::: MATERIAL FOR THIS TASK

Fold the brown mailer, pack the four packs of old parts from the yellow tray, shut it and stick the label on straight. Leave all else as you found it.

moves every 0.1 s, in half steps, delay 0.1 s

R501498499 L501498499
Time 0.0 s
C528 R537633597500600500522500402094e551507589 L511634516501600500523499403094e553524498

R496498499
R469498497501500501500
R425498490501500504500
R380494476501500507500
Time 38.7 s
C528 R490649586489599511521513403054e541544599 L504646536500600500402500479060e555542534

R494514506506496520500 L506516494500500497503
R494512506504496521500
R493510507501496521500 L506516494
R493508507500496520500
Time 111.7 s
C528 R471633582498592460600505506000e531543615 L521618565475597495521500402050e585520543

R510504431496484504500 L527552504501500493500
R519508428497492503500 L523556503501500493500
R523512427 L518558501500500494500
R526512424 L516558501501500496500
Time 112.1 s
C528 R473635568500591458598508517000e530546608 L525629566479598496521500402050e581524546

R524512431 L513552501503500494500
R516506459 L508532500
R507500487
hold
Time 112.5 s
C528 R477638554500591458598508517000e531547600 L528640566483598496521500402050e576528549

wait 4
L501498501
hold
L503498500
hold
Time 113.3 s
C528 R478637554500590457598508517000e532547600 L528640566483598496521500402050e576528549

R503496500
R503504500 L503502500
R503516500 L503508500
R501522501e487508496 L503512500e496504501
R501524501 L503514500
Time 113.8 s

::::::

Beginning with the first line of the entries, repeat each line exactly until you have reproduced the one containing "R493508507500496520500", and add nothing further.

Fold the brown mailer, pack the four packs of old parts from the yellow tray, shut it and stick the label on straight. Leave all else as you found it.

moves every 0.1 s, in half steps, delay 0.1 s

R501498499 L501498499
Time 0.0 s
C528 R537633597500600500522500402094e551507589 L511634516501600500523499403094e553524498

R496498499
R469498497501500501500
R425498490501500504500
R380494476501500507500
Time 38.7 s
C528 R490649586489599511521513403054e541544599 L504646536500600500402500479060e555542534

R494514506506496520500 L506516494500500497503
R494512506504496521500
R493510507501496521500 L506516494
R493508507500496520500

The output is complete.